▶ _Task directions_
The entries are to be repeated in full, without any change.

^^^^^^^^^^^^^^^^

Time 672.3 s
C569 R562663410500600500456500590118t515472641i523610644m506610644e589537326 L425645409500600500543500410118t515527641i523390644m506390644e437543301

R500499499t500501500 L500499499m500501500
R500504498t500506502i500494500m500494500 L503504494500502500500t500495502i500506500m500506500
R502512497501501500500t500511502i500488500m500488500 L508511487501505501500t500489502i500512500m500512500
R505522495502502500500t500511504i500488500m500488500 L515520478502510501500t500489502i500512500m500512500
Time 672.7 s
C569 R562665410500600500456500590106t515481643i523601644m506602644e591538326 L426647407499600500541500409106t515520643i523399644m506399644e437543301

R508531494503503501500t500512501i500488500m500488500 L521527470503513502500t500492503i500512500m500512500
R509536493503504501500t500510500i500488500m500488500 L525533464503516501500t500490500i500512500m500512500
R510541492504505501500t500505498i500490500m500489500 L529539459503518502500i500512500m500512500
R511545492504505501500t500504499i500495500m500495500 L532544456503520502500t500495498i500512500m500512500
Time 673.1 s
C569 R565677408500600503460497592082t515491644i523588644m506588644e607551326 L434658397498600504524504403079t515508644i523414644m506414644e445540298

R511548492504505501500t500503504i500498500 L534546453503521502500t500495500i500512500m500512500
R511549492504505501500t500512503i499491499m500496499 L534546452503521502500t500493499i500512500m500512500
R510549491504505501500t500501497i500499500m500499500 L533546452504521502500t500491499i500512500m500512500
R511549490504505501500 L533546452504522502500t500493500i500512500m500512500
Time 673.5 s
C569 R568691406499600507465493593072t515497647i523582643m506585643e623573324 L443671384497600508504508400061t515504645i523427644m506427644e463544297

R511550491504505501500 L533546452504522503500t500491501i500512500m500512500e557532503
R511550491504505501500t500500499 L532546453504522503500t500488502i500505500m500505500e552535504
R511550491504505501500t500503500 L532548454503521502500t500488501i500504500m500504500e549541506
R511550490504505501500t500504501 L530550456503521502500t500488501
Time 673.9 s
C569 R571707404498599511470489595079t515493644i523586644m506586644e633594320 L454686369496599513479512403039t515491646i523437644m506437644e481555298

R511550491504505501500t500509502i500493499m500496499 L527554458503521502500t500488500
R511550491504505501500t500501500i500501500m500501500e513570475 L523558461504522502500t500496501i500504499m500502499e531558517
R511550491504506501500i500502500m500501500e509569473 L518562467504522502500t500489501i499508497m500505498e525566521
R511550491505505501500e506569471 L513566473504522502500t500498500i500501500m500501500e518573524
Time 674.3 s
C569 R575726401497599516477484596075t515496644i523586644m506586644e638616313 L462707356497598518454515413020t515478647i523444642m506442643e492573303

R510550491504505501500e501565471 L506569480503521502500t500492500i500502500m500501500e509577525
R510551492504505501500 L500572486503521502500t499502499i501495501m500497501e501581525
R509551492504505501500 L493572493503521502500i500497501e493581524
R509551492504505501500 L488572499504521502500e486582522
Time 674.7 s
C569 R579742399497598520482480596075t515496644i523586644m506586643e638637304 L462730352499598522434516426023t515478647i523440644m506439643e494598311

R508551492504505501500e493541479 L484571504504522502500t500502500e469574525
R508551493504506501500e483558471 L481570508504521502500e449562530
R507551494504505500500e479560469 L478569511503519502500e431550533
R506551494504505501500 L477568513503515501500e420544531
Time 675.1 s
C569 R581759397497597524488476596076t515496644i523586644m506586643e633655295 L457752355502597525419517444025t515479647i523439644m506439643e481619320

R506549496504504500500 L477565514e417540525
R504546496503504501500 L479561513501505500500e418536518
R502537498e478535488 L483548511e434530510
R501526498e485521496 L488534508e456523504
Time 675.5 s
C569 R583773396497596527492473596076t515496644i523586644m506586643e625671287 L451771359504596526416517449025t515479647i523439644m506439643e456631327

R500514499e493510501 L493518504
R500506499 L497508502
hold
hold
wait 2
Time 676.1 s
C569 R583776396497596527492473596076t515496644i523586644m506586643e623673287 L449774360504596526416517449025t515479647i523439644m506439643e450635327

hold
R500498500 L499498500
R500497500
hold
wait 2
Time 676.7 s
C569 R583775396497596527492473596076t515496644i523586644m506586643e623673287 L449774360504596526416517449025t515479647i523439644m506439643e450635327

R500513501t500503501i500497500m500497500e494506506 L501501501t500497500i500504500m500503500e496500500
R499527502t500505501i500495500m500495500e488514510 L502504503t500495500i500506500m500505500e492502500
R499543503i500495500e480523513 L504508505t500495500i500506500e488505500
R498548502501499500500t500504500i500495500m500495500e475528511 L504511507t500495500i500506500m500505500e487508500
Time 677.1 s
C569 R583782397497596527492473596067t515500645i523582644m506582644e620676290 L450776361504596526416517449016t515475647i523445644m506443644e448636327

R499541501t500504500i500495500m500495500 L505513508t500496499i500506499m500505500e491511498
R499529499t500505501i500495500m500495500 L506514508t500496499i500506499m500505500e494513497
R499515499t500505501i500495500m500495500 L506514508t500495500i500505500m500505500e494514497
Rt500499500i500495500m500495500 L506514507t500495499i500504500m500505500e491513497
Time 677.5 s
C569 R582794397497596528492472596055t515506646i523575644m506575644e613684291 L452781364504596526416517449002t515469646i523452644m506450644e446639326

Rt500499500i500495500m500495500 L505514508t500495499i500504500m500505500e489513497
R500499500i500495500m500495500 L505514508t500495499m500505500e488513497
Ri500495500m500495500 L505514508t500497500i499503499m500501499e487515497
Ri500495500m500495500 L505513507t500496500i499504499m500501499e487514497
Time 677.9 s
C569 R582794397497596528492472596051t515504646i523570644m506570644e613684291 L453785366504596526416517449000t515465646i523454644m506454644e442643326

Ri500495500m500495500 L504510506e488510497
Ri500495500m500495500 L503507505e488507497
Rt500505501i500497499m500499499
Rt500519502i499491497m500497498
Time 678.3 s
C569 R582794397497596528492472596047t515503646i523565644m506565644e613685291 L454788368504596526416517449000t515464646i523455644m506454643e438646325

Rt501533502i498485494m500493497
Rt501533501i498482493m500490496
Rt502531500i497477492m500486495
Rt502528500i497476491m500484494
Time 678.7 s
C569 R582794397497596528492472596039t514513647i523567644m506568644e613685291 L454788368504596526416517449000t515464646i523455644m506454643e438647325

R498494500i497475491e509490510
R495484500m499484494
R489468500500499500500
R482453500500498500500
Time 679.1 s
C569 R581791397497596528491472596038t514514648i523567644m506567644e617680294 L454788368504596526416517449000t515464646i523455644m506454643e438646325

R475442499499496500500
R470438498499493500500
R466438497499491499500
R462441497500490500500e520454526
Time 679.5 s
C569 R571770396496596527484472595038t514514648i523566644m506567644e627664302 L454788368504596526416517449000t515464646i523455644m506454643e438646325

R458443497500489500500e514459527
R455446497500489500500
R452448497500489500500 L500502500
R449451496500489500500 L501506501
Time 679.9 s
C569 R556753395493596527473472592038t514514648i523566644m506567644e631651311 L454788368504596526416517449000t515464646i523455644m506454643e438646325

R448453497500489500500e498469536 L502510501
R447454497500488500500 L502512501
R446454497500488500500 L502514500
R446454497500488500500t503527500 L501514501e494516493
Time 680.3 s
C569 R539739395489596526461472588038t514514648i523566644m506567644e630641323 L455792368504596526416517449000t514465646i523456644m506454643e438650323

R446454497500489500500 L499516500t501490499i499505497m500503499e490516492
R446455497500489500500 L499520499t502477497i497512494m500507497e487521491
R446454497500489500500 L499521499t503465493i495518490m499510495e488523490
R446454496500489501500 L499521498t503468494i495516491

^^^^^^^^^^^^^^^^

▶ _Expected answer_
Time 672.3 s
C569 R562663410500600500456500590118t515472641i523610644m506610644e589537326 L425645409500600500543500410118t515527641i523390644m506390644e437543301

R500499499t500501500 L500499499m500501500
R500504498t500506502i500494500m500494500 L503504494500502500500t500495502i500506500m500506500
R502512497501501500500t500511502i500488500m500488500 L508511487501505501500t500489502i500512500m500512500
R505522495502502500500t500511504i500488500m500488500 L515520478502510501500t500489502i500512500m500512500
Time 672.7 s
C569 R562665410500600500456500590106t515481643i523601644m506602644e591538326 L426647407499600500541500409106t515520643i523399644m506399644e437543301

R508531494503503501500t500512501i500488500m500488500 L521527470503513502500t500492503i500512500m500512500
R509536493503504501500t500510500i500488500m500488500 L525533464503516501500t500490500i500512500m500512500
R510541492504505501500t500505498i500490500m500489500 L529539459503518502500i500512500m500512500
R511545492504505501500t500504499i500495500m500495500 L532544456503520502500t500495498i500512500m500512500
Time 673.1 s
C569 R565677408500600503460497592082t515491644i523588644m506588644e607551326 L434658397498600504524504403079t515508644i523414644m506414644e445540298

R511548492504505501500t500503504i500498500 L534546453503521502500t500495500i500512500m500512500
R511549492504505501500t500512503i499491499m500496499 L534546452503521502500t500493499i500512500m500512500
R510549491504505501500t500501497i500499500m500499500 L533546452504521502500t500491499i500512500m500512500
R511549490504505501500 L533546452504522502500t500493500i500512500m500512500
Time 673.5 s
C569 R568691406499600507465493593072t515497647i523582643m506585643e623573324 L443671384497600508504508400061t515504645i523427644m506427644e463544297

R511550491504505501500 L533546452504522503500t500491501i500512500m500512500e557532503
R511550491504505501500t500500499 L532546453504522503500t500488502i500505500m500505500e552535504
R511550491504505501500t500503500 L532548454503521502500t500488501i500504500m500504500e549541506
R511550490504505501500t500504501 L530550456503521502500t500488501
Time 673.9 s
C569 R571707404498599511470489595079t515493644i523586644m506586644e633594320 L454686369496599513479512403039t515491646i523437644m506437644e481555298

R511550491504505501500t500509502i500493499m500496499 L527554458503521502500t500488500
R511550491504505501500t500501500i500501500m500501500e513570475 L523558461504522502500t500496501i500504499m500502499e531558517
R511550491504506501500i500502500m500501500e509569473 L518562467504522502500t500489501i499508497m500505498e525566521
R511550491505505501500e506569471 L513566473504522502500t500498500i500501500m500501500e518573524
Time 674.3 s
C569 R575726401497599516477484596075t515496644i523586644m506586644e638616313 L462707356497598518454515413020t515478647i523444642m506442643e492573303

R510550491504505501500e501565471 L506569480503521502500t500492500i500502500m500501500e509577525
R510551492504505501500 L500572486503521502500t499502499i501495501m500497501e501581525
R509551492504505501500 L493572493503521502500i500497501e493581524
R509551492504505501500 L488572499504521502500e486582522
Time 674.7 s
C569 R579742399497598520482480596075t515496644i523586644m506586643e638637304 L462730352499598522434516426023t515478647i523440644m506439643e494598311

R508551492504505501500e493541479 L484571504504522502500t500502500e469574525
R508551493504506501500e483558471 L481570508504521502500e449562530
R507551494504505500500e479560469 L478569511503519502500e431550533
R506551494504505501500 L477568513503515501500e420544531
Time 675.1 s
C569 R581759397497597524488476596076t515496644i523586644m506586643e633655295 L457752355502597525419517444025t515479647i523439644m506439643e481619320

R506549496504504500500 L477565514e417540525
R504546496503504501500 L479561513501505500500e418536518
R502537498e478535488 L483548511e434530510
R501526498e485521496 L488534508e456523504
Time 675.5 s
C569 R583773396497596527492473596076t515496644i523586644m506586643e625671287 L451771359504596526416517449025t515479647i523439644m506439643e456631327

R500514499e493510501 L493518504
R500506499 L497508502
hold
hold
wait 2
Time 676.1 s
C569 R583776396497596527492473596076t515496644i523586644m506586643e623673287 L449774360504596526416517449025t515479647i523439644m506439643e450635327

hold
R500498500 L499498500
R500497500
hold
wait 2
Time 676.7 s
C569 R583775396497596527492473596076t515496644i523586644m506586643e623673287 L449774360504596526416517449025t515479647i523439644m506439643e450635327

R500513501t500503501i500497500m500497500e494506506 L501501501t500497500i500504500m500503500e496500500
R499527502t500505501i500495500m500495500e488514510 L502504503t500495500i500506500m500505500e492502500
R499543503i500495500e480523513 L504508505t500495500i500506500e488505500
R498548502501499500500t500504500i500495500m500495500e475528511 L504511507t500495500i500506500m500505500e487508500
Time 677.1 s
C569 R583782397497596527492473596067t515500645i523582644m506582644e620676290 L450776361504596526416517449016t515475647i523445644m506443644e448636327

R499541501t500504500i500495500m500495500 L505513508t500496499i500506499m500505500e491511498
R499529499t500505501i500495500m500495500 L506514508t500496499i500506499m500505500e494513497
R499515499t500505501i500495500m500495500 L506514508t500495500i500505500m500505500e494514497
Rt500499500i500495500m500495500 L506514507t500495499i500504500m500505500e491513497
Time 677.5 s
C569 R582794397497596528492472596055t515506646i523575644m506575644e613684291 L452781364504596526416517449002t515469646i523452644m506450644e446639326

Rt500499500i500495500m500495500 L505514508t500495499i500504500m500505500e489513497
R500499500i500495500m500495500 L505514508t500495499m500505500e488513497
Ri500495500m500495500 L505514508t500497500i499503499m500501499e487515497
Ri500495500m500495500 L505513507t500496500i499504499m500501499e487514497
Time 677.9 s
C569 R582794397497596528492472596051t515504646i523570644m506570644e613684291 L453785366504596526416517449000t515465646i523454644m506454644e442643326

Ri500495500m500495500 L504510506e488510497
Ri500495500m500495500 L503507505e488507497
Rt500505501i500497499m500499499
Rt500519502i499491497m500497498
Time 678.3 s
C569 R582794397497596528492472596047t515503646i523565644m506565644e613685291 L454788368504596526416517449000t515464646i523455644m506454643e438646325

Rt501533502i498485494m500493497
Rt501533501i498482493m500490496
Rt502531500i497477492m500486495
Rt502528500i497476491m500484494
Time 678.7 s
C569 R582794397497596528492472596039t514513647i523567644m506568644e613685291 L454788368504596526416517449000t515464646i523455644m506454643e438647325

R498494500i497475491e509490510
R495484500m499484494
R489468500500499500500
R482453500500498500500
Time 679.1 s
C569 R581791397497596528491472596038t514514648i523567644m506567644e617680294 L454788368504596526416517449000t515464646i523455644m506454643e438646325

R475442499499496500500
R470438498499493500500
R466438497499491499500
R462441497500490500500e520454526
Time 679.5 s
C569 R571770396496596527484472595038t514514648i523566644m506567644e627664302 L454788368504596526416517449000t515464646i523455644m506454643e438646325

R458443497500489500500e514459527
R455446497500489500500
R452448497500489500500 L500502500
R449451496500489500500 L501506501
Time 679.9 s
C569 R556753395493596527473472592038t514514648i523566644m506567644e631651311 L454788368504596526416517449000t515464646i523455644m506454643e438646325

R448453497500489500500e498469536 L502510501
R447454497500488500500 L502512501
R446454497500488500500 L502514500
R446454497500488500500t503527500 L501514501e494516493
Time 680.3 s
C569 R539739395489596526461472588038t514514648i523566644m506567644e630641323 L455792368504596526416517449000t514465646i523456644m506454643e438650323

R446454497500489500500 L499516500t501490499i499505497m500503499e490516492
R446455497500489500500 L499520499t502477497i497512494m500507497e487521491
R446454497500489500500 L499521499t503465493i495518490m499510495e488523490
R446454496500489501500 L499521498t503468494i495516491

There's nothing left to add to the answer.